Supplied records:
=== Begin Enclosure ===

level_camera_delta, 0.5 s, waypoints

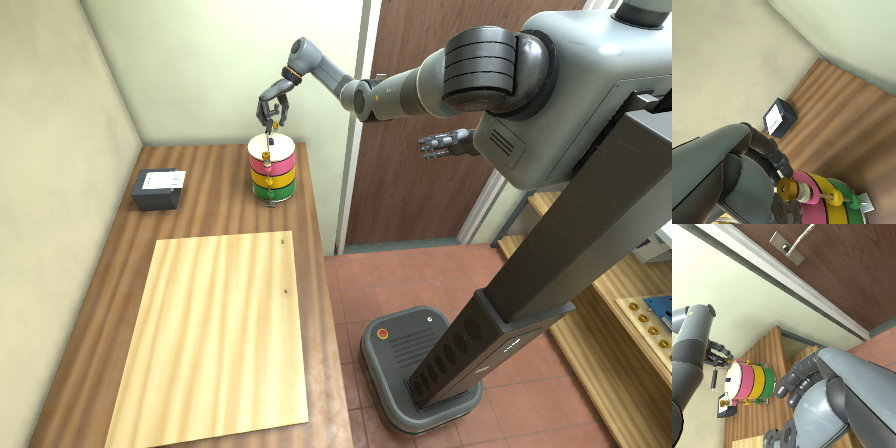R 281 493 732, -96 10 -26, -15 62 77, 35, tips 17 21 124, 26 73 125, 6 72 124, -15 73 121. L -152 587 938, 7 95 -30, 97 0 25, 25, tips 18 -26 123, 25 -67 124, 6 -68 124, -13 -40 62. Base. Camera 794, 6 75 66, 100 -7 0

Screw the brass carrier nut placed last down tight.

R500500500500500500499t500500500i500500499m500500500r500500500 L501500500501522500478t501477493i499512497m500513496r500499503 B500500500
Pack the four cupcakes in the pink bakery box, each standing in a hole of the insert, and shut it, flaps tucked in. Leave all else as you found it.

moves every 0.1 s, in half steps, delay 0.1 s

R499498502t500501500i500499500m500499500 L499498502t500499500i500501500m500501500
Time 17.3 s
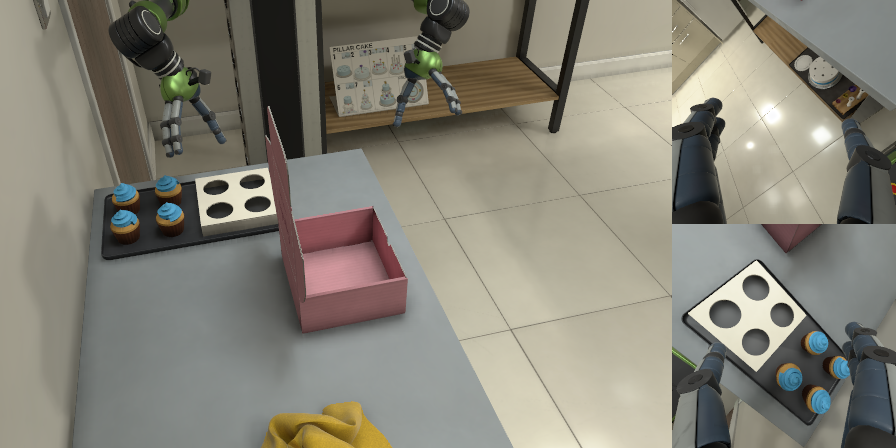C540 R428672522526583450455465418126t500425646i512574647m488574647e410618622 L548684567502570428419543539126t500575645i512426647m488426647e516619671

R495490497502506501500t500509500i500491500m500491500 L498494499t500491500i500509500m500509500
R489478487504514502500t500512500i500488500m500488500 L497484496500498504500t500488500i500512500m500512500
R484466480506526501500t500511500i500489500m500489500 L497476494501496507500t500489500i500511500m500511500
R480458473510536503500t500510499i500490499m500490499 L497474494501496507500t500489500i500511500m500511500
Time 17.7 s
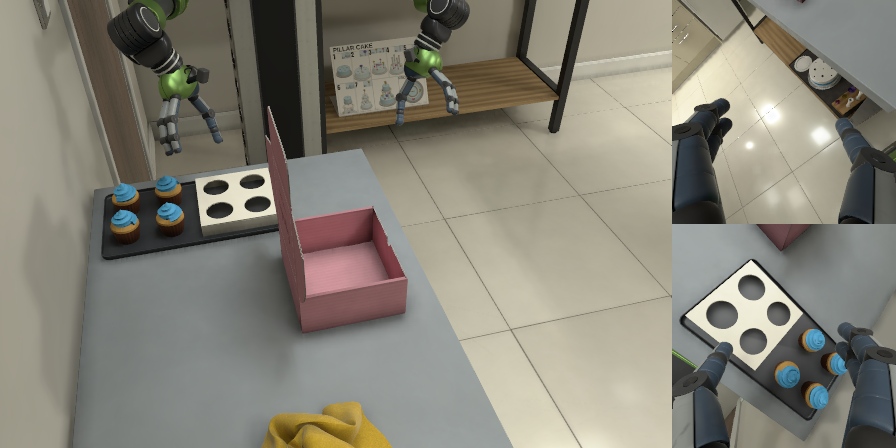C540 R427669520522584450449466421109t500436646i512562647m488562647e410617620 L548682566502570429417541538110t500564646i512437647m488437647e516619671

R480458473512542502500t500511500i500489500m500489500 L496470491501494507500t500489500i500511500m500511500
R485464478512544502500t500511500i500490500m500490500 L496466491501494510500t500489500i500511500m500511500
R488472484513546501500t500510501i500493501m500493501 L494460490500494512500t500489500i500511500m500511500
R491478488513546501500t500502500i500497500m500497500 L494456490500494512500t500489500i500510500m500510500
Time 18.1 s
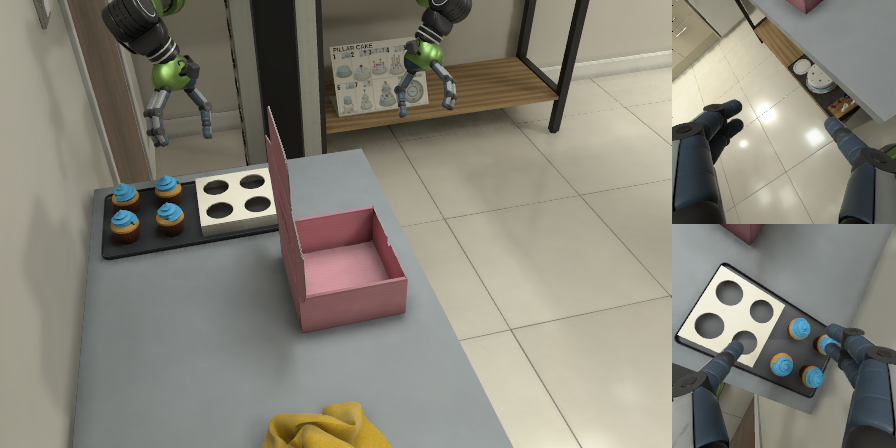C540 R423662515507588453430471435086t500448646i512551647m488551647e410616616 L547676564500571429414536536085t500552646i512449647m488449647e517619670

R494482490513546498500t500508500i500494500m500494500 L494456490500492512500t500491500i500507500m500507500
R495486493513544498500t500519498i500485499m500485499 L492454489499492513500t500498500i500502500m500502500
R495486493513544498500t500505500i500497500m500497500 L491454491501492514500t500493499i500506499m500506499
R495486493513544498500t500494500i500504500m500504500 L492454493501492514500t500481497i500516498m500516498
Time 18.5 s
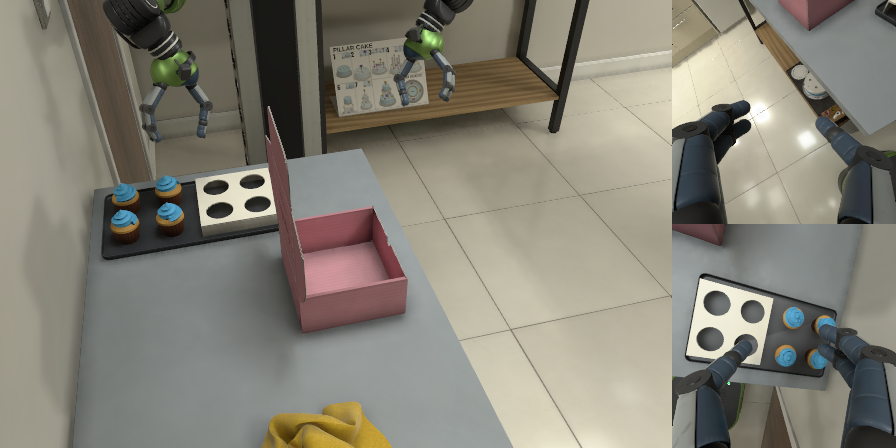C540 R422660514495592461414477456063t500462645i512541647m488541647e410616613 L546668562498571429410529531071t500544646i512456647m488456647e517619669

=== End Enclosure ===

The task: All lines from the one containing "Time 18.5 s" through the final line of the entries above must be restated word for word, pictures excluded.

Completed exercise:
Time 18.5 s
C540 R422660514495592461414477456063t500462645i512541647m488541647e410616613 L546668562498571429410529531071t500544646i512456647m488456647e517619669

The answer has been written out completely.